We also get the occasional glimpse at a space mission to Venus. We’ll get a page or two describing it, usually from news George hears on the radio. At first everything seems nice and jolly, but then it turns out that something is going wrong. Possibly? The astronauts’ communications cut out for a while, even though information about the ship and their crew’s vital signs appear normal. Then they claim that communications are back but what comes out is all garbled. Then when the ship comes in for a landing on Venus, it just rises back up and flies back to Earth.

I felt like all this was supposed to be significant somehow but I couldn’t figure out why other than the general tone throughout the book of AIN’T LIFE CRAZY.

I’m not a fan of things whose entire theme is AIN’T LIFE CRAZY.

I know that life is crazy.

I look at it every day.

Maybe I’m not the target audience for that kind of book.
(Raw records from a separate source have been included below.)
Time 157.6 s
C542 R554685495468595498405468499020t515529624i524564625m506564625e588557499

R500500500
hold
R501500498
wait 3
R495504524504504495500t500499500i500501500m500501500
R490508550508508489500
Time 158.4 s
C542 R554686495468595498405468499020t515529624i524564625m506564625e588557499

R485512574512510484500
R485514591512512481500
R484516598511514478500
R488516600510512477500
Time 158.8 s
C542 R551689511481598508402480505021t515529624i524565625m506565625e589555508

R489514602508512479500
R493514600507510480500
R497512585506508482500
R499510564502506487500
Anyway, George has a long conversation with Lupe and Phyllis where nothing gets resolved, so he leaves and goes back to his apartment and then the world ends.

Probably?

I mean, it’s still never made clear whether George is hallucinating or dreaming or what, but yeah, the whole world catches on fire at the end of the book. Or so we’re told.
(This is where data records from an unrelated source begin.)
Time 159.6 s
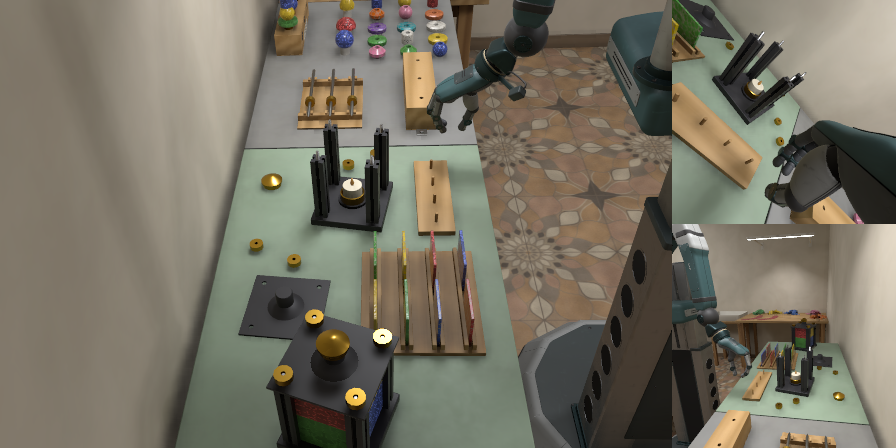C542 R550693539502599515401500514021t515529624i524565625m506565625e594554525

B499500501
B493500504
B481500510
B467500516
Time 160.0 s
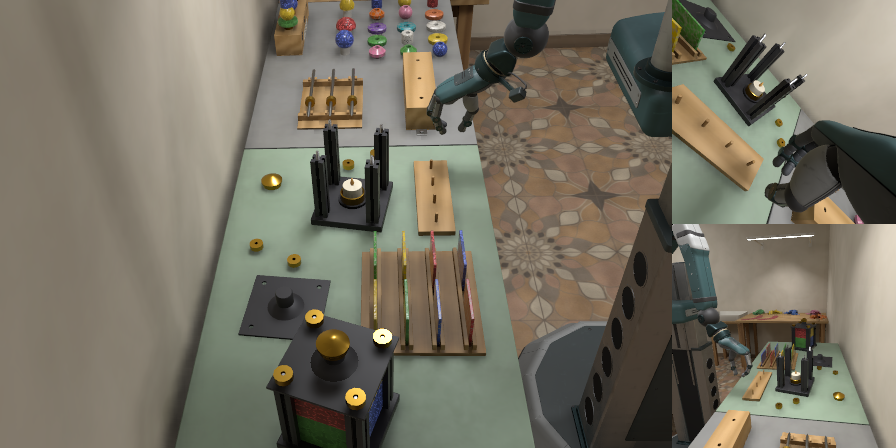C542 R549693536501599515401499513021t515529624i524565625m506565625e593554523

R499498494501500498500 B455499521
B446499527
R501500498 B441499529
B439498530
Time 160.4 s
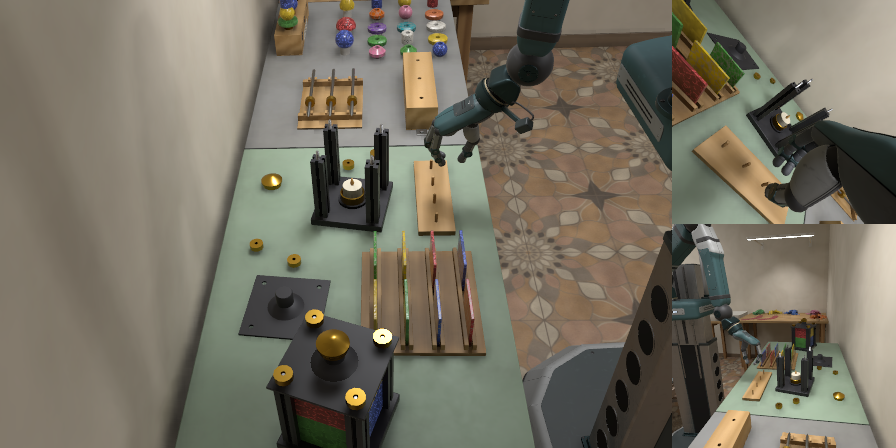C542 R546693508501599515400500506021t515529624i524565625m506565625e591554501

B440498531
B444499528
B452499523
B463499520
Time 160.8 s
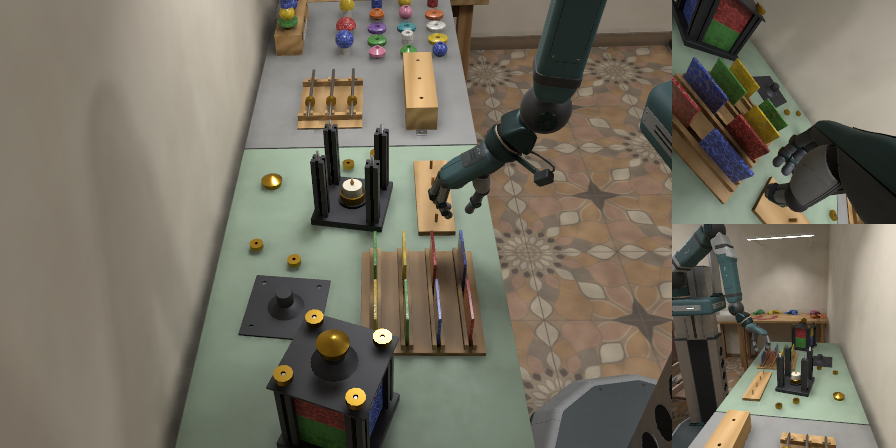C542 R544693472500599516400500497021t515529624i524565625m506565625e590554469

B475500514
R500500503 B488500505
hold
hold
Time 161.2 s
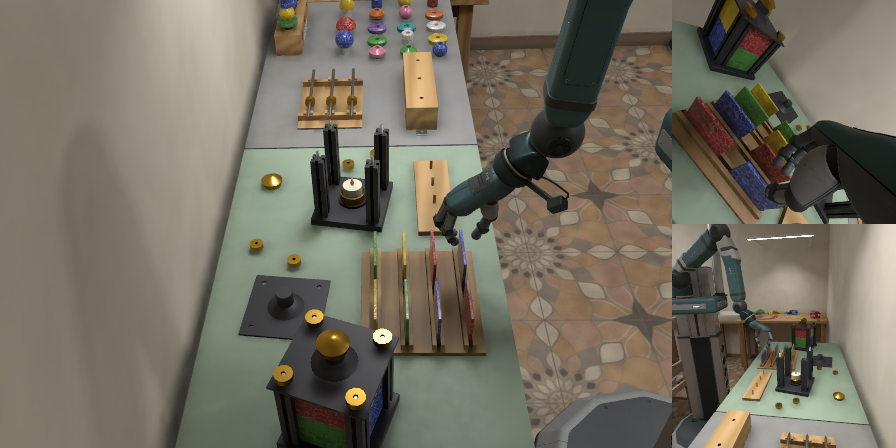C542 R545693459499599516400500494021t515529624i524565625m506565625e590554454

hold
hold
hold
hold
There’s not a lot I can actually say about this book beyond the fact that it was difficult to follow and hinged around a lot of people I didn’t like.

I don’t read books to get a glimpse into the world I already see around me. What’s the point? I can already see how cold and harsh and confusing the world is. I don’t need a book to add to that.

When I read I either want to escape from the world for a while, or I want somebody to show me something about the world that I didn’t already know. Or maybe I did know it all along and I just never thought about it that way.

I don’t want a blunt sad existential tale. I want something to be pretty.

I’m not saying that my way is the only way, and I bet there are a lot of people who would get a big kick out of this book. I’m not one of them.

3 thoughts on “The Day of the Burning

  1. I just read this last month! I haven’t reviewed it because… (ellipse with 3 dots) well, reviewing doesn’t give me happiness any more. Too much damn work, very little pay off. Anyway, I finished Malzberg’s Overlay last week – much, much better than The Day of Burning yet with a similar earth-is-at-the-hands-of-a-secret-alien-organization kind of plot.